Rent-payment history, references, credit ratings, criminal records, and scores designed to predict an applicant’s risk of
defaulting on a lease.

How is the information used?

Landlords
who operate multifamily apartment complexes use the information to
screen tenants and reduce losses that result
when tenants skip out without paying, write
bad checks, require an eviction, or cause significant property damage.

Your rights

They are the same as with the other consumer reporting agencies covered by FCRA. For information on First Advantage SafeRent,
go to www.fadvsaferent.com/consumer_relations/index.php or call 800-815-8664. For more on RentBureau, go to www.rentbureau.com and click on “For Consumers.”

8. Mailing lists

This is the Wild West of databases. Two major players are USADATA, which has delivered more than a billion names to over 100,000
companies, and InfoUSA, whose databases contain 210 million consumers.

What’s here?

The
primary information sold is your name and address. But the real value
for buyers comes from prescreening the names by
certain characteristics—for example, people
known to be affluent, homeowners, mail-order buyers, investors, people
who have
specific diseases or are disabled, new
parents, older people, donors/contributors, and so on. Some companies
develop lists
of people who have fallen for get-rich-quick
scams or investment frauds.

How is the information used?

The lists allow salespeople to focus on consumers who are more likely to buy their products.

Your rights

You can opt out of receiving junk mail. See the box below for advice on how to do that.

How to protect yourself

Don’t ignore privacy-rights notices
from banks, brokers, and other financial companies. Use them to exercise
your right under
federal law to prevent those companies
from “sharing” (translation: “selling”) some of your information with
others. Do the
same when asked by retailers and Web
sites.

Don’t fill out surveys on warranty cards beyond your name, address, and the necessary product information.

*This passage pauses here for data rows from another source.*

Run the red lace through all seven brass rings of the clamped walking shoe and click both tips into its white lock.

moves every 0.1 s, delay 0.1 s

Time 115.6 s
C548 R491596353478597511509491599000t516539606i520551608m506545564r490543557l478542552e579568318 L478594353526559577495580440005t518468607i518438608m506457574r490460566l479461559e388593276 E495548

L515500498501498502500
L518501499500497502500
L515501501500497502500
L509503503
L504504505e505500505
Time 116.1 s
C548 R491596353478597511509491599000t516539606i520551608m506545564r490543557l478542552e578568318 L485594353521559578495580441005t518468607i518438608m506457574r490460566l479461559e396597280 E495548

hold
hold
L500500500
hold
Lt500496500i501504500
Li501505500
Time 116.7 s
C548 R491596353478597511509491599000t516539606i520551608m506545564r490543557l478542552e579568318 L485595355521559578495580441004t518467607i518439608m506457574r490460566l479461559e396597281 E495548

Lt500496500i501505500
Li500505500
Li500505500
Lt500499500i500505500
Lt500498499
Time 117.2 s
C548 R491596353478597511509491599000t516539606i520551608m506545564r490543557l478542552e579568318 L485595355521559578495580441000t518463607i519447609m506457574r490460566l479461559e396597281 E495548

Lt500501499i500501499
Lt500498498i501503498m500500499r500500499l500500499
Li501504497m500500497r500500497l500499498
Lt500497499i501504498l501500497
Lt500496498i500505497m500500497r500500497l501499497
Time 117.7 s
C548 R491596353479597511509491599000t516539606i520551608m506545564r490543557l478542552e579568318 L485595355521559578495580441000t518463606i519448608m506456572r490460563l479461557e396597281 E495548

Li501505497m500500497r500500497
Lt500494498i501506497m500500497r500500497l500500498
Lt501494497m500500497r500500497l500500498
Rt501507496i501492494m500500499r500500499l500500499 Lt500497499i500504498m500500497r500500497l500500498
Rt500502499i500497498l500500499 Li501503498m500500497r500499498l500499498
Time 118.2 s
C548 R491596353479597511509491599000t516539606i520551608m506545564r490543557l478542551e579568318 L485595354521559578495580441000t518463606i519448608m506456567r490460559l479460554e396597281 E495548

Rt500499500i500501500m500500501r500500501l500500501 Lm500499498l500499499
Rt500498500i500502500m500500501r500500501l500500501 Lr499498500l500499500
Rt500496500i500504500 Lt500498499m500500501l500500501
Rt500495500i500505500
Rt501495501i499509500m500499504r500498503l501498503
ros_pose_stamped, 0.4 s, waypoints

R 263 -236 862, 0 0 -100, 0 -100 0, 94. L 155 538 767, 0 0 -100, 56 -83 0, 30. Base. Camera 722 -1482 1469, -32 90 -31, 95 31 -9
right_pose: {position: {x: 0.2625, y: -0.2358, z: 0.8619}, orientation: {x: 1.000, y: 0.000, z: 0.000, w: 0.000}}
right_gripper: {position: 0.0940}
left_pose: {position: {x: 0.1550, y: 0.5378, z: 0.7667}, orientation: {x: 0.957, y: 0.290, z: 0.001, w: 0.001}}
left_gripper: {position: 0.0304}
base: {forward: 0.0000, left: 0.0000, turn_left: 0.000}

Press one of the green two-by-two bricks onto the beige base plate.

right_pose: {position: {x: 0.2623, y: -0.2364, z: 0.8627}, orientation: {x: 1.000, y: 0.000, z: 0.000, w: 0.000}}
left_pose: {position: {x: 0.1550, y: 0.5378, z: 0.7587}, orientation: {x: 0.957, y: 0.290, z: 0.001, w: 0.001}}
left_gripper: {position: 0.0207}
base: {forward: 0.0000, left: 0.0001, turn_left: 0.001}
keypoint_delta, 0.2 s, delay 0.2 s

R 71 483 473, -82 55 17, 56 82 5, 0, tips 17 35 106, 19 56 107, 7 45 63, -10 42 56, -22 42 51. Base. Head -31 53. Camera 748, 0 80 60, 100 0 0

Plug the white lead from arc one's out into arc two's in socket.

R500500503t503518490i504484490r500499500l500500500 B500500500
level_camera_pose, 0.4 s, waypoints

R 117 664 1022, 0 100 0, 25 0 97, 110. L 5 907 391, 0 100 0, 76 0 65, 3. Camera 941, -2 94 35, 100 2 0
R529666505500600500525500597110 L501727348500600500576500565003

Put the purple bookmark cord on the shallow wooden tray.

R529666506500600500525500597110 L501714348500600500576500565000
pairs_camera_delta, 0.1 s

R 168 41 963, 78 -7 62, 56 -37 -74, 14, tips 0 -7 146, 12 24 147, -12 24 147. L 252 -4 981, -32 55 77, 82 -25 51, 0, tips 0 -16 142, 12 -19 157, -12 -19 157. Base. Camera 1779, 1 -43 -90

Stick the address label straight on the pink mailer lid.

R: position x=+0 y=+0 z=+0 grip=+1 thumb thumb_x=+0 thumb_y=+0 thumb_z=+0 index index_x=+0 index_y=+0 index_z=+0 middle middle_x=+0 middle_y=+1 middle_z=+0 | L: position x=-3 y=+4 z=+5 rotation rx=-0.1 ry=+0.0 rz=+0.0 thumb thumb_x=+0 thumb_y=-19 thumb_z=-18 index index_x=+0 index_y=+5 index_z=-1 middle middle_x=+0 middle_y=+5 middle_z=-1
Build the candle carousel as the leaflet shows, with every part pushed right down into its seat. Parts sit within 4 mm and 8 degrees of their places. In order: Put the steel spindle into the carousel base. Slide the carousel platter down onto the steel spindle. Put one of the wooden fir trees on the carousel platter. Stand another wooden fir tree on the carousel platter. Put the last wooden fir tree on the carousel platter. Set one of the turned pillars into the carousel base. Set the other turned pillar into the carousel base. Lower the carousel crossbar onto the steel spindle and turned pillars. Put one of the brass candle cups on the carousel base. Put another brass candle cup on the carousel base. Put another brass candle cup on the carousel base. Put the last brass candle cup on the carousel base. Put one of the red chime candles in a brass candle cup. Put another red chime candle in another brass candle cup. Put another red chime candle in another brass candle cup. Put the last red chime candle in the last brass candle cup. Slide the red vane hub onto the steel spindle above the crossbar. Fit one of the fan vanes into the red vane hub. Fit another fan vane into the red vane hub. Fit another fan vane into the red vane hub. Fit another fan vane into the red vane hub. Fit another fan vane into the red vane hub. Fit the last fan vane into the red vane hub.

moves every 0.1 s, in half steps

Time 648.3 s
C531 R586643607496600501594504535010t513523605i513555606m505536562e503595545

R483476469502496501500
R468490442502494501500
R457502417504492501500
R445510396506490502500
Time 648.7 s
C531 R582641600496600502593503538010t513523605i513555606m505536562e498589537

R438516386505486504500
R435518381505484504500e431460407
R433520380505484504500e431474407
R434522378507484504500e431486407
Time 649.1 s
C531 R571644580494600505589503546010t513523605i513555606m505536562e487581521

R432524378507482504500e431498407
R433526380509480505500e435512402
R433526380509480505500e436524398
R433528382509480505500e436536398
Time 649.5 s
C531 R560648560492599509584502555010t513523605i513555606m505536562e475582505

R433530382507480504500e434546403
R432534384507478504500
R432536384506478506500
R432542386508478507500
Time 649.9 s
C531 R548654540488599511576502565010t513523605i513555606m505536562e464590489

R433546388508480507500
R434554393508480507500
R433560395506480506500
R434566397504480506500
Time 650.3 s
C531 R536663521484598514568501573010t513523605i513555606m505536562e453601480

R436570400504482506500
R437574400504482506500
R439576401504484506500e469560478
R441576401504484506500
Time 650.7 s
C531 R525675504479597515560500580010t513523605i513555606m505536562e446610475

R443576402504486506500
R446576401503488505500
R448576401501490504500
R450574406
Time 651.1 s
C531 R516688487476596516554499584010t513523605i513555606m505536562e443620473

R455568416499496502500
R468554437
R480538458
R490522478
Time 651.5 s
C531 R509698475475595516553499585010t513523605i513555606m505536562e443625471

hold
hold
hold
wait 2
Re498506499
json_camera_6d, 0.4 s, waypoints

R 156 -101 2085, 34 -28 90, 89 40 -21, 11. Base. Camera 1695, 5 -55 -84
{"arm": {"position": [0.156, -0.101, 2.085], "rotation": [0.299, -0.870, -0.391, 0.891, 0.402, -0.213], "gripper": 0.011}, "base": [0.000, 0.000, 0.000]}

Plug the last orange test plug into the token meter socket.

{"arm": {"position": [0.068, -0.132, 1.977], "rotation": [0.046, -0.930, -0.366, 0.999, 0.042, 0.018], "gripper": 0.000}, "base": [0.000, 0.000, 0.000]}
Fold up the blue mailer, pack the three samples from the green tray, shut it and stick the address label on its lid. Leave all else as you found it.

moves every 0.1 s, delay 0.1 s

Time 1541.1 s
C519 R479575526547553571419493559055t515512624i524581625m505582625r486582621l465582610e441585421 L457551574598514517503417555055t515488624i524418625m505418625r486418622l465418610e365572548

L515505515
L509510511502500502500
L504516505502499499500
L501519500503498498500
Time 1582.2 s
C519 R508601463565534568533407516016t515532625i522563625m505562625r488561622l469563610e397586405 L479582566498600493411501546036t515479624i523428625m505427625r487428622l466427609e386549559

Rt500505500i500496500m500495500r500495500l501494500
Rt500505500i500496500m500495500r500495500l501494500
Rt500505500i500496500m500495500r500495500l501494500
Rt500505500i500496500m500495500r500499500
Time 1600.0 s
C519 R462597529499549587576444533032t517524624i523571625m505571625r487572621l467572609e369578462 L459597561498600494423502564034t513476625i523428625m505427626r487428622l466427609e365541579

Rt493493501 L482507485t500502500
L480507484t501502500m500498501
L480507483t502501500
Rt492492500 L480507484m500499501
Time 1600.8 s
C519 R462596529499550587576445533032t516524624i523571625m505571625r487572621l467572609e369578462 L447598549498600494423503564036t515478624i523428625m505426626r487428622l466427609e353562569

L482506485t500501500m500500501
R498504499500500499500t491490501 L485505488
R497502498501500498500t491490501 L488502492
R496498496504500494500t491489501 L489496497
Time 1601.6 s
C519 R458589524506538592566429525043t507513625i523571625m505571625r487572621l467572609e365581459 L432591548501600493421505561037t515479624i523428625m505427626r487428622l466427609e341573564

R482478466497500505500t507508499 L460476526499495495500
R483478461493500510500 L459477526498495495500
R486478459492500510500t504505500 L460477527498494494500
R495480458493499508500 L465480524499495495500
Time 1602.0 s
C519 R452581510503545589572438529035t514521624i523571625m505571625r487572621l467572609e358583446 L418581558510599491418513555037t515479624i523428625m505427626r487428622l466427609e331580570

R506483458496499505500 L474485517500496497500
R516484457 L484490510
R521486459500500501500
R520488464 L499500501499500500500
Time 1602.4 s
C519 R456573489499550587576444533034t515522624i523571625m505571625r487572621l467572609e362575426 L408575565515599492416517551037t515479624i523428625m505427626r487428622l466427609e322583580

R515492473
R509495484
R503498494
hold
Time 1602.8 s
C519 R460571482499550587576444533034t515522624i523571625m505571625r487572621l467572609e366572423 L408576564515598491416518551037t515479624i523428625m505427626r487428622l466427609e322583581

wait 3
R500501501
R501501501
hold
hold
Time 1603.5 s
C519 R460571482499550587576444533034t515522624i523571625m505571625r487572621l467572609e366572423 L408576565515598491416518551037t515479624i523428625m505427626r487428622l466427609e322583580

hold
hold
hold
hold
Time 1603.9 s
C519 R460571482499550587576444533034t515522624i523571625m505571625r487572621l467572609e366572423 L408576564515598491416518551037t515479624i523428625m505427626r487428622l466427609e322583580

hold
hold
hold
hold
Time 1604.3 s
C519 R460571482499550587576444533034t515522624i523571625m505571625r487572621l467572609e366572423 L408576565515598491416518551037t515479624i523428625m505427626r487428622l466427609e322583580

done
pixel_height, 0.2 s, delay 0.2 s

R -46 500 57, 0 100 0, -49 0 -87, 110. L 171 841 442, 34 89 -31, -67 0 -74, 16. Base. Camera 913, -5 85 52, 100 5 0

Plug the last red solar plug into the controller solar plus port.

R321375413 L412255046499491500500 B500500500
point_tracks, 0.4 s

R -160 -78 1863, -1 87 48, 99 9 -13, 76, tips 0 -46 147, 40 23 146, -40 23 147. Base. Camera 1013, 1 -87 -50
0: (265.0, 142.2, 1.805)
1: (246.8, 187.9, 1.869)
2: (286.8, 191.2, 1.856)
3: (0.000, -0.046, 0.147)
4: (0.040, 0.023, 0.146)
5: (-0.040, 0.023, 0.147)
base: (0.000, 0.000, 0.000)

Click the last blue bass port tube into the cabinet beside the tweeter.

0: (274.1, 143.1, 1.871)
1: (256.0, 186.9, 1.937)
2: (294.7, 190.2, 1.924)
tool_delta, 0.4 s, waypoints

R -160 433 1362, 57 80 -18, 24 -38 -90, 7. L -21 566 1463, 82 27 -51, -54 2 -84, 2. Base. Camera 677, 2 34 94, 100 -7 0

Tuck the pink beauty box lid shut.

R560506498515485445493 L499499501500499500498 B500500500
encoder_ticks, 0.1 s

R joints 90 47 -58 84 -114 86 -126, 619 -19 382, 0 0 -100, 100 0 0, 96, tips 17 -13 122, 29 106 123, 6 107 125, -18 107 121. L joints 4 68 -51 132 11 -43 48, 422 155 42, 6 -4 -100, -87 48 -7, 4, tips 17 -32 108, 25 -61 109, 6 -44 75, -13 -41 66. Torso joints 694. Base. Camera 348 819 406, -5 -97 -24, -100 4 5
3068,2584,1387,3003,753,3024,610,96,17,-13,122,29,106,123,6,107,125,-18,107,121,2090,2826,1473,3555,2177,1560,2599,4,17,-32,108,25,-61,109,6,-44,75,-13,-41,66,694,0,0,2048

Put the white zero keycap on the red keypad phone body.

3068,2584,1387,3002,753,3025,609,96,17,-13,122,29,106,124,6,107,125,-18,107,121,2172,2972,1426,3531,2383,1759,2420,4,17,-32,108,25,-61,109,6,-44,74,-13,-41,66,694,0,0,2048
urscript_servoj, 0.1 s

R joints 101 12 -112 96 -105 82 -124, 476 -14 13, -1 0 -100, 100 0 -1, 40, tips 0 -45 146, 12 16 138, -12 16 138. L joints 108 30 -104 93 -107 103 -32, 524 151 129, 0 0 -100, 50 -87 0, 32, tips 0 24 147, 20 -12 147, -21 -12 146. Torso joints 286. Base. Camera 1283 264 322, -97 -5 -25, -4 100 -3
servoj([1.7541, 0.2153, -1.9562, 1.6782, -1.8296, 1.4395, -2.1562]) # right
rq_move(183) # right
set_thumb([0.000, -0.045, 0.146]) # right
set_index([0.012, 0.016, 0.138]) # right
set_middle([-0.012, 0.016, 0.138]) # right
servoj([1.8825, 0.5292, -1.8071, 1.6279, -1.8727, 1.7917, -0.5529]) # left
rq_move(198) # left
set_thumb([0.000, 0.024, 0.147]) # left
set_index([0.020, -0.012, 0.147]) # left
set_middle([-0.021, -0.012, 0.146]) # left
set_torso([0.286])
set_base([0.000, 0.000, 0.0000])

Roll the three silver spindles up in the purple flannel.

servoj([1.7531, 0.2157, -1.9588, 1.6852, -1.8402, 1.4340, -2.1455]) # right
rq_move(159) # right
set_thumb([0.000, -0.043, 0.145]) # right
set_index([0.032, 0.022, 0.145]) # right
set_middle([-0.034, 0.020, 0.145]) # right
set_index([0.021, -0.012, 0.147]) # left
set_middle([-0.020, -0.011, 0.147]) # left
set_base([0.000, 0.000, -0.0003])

Stop unsolicited preapproved credit card offers at www.optoutprescreen.com, or call 888-567-8688.

Put your name on the Federal Trade Commission’s Do Not Call registry by going to www.donotcall.gov or calling 888-382-1222.

When you move, stay out of the U.S.
Postal Service’s National Change of Address database. Paul Stephens,
director of policy
and advocacy at the Privacy Rights
Clearinghouse, advises that you file a temporary change, good for six
months, which won’t
be entered into the database. During
that time, tell everyone who needs to know your new address.